Hawaii was President Donald Trump’s first stop on Saturday as he embarks on a 12-day, five-country Asian tour. He will arrive in Japan on Sunday.
The President is looking to present a united front with the Japanese against North Korea in the wake of Pyongyang’s defiant nuclear and missile tests.
Trump is scheduled to speak to U.S. and Japanese forces at Yokota air base shortly after his arrival, likely to stress the importance of the alliance to regional security.
During his visit, Trump and Japanese Prime Minister Shinzo Abe will meet with the families of Japanese citizens abducted by North Korea.
Trump’s tour of Asia will be the longest by an American president since George H.W. Bush in 1992. Besides Japan, he plans to visit South Korea, China, Vietnam and the Philippines. He will be joined by first lady Melania on part of the trip.
Trump’s tour was extended by a day, since he agreed to participate in a summit of East Asian nations in Manila.
“The trip comes, I would argue, at a very inopportune time for the president. He is under growing domestic vulnerabilities that we all know about, hour to hour,” said Jonathan Pollack, a senior fellow at the Brookings Institution in Washington. “The conjunction of those issues leads to the palpable sense of unease about the potential crisis in Korea.”
The trip will also put Trump in face-to-face meetings with authoritarian leaders China’s Xi Jinping and the Philippines’ Rodrigo Duterte. He might even have time to meet with Russian President Vladimir Putin, on the sidelines of a summit in Vietnam.

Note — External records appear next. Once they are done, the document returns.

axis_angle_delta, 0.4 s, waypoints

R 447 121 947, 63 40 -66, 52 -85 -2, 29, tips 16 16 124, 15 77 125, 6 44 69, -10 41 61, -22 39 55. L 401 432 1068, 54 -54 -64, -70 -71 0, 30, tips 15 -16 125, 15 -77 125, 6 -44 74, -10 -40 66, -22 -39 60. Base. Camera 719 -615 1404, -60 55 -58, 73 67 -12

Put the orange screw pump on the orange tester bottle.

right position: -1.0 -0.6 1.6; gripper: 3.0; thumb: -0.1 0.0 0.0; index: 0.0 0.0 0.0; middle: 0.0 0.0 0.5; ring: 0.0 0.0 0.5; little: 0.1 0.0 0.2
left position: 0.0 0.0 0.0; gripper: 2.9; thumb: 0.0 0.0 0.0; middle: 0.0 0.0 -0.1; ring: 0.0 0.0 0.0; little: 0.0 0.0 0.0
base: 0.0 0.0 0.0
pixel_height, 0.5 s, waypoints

The White House is signaling that Trump will push American economic interests in the region, but the North Korean threat is expected to dominate the trip. One of Trump’s two major speeches will come before the National Assembly in Seoul.

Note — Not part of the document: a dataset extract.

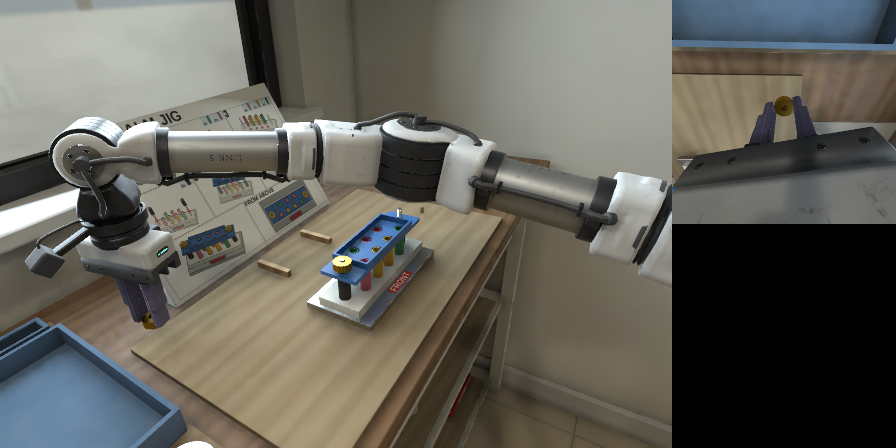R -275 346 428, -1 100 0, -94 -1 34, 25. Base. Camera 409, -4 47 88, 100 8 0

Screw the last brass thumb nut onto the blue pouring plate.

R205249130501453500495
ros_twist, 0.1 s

Trump will forgo a trip to the Demilitarized Zone, the stark border between North and South Korea. All U.S. presidents except one since Ronald Reagan have visited the DMZ in a sign of solidarity with Seoul.
The White House points out that Trump’s commitment to South Korea is already crystal clear, as evidenced by his war of words with Kim and his threats to deliver “fire and fury” to North Korea if it does not stop threatening American allies.
“There’s a danger if there is a lot of muscle flexing,” said Mike Chinoy, a senior fellow at the U.S.-China Institute at the University of Southern California. “Trump has been going right up to the edge and I wouldn’t rule out some sort of forceful North Korean reaction to Trump’s presence in the region,” he said.
The White House said Trump will conduct himself as he sees fit.
“The president will use whatever language he wants to use, obviously. That’s been of great reassurance to our allies, partners and others in the region who are literally under the gun of this regime,” White House national security adviser H.R. McMaster said Thursday. “I don’t think the president really modulates his language, have you noticed?”